Le soudeur a succombé à un traumatisme craniofacial alors qu'il effectuait des travaux de soudage dans un réservoir. Ces travaux ont été réalisés dans un réservoir adjacent à un deuxième réservoir qui contenait encore du diesel.

« La chaleur transmise dans le réservoir était d'environ 400 degrés celcius sur la parois interne, ce qui était suffisant pour enflammer le diesel à l'intérieur et provoquer une première explosion. Ensuite, ça a décloisonné les parois entre les deux réservoirs. Donc, tout à coup, il y avait une présence d'une grande quantité d'oxygène, ce qui a conduit à la deuxième explosion », explique l'inspecteur de la CNESST, Vincent Ouellette.

L'entreprise Pétro-Max n'a pas souhaité commenter les conclusions du rapport. Elle écoppera d'une amende qui pourrait varier entre 16 000 $ et 65 000 $.
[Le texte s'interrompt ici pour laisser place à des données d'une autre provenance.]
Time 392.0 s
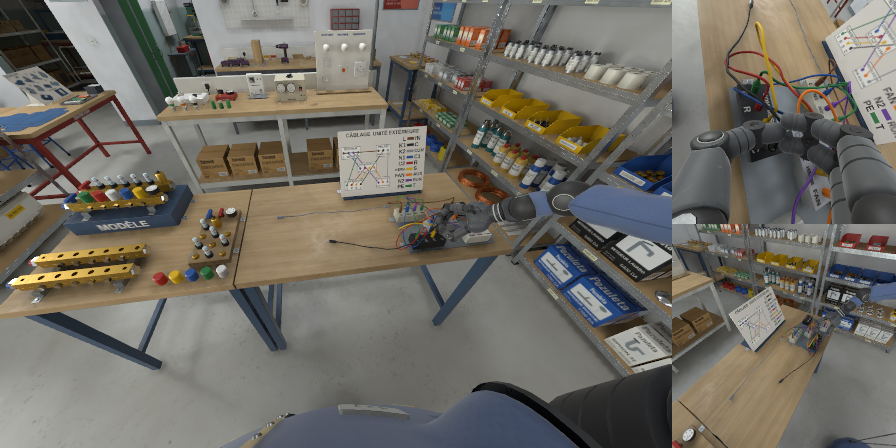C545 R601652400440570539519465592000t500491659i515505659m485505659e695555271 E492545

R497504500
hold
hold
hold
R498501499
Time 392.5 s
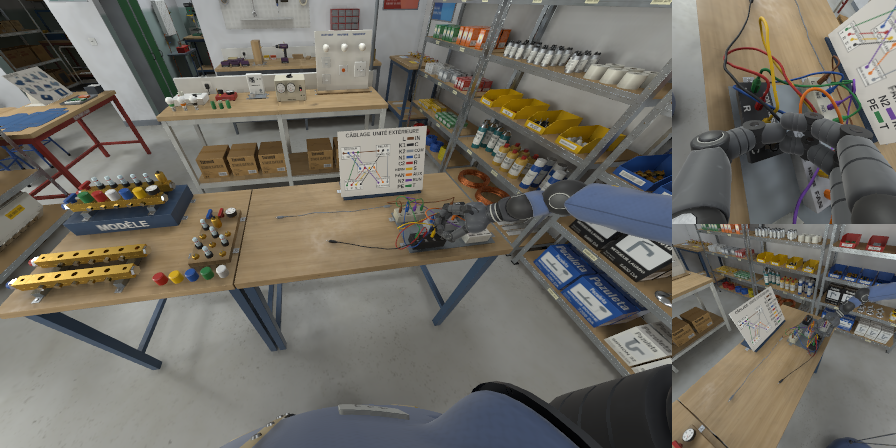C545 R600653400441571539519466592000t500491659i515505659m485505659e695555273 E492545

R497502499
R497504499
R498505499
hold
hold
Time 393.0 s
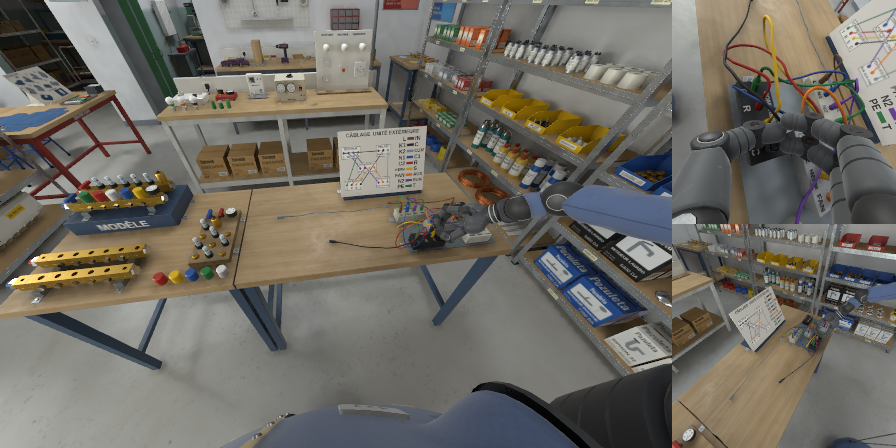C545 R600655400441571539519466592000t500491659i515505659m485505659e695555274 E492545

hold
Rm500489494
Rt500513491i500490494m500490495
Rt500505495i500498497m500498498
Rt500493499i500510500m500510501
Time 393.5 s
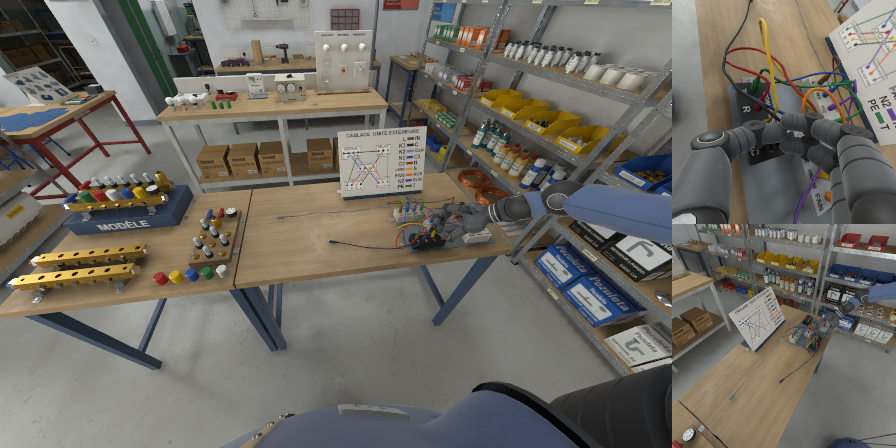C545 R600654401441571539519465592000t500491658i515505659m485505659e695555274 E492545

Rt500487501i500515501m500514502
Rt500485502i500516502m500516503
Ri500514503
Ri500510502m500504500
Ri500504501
La CNESST interdit à l'entreprise des activités de soudage jusqu'à ce qu'un protocole de travail adéquat soit mis en place. Les conclusions de l'enquête seront transmises à l'Association Québécoise des Indépendants du Pétrole, ainsi qu'à d'autres entreprises similaires afin d'éviter que des accidents semblables se reproduisent.

Depuis 5 ans, 69 personnes ont perdu la vie dans un accident du travail au Québec. Dans la seule région de la Mauricie−Centre-du-Québec, 28 travailleurs sont décédés au cours de la même période.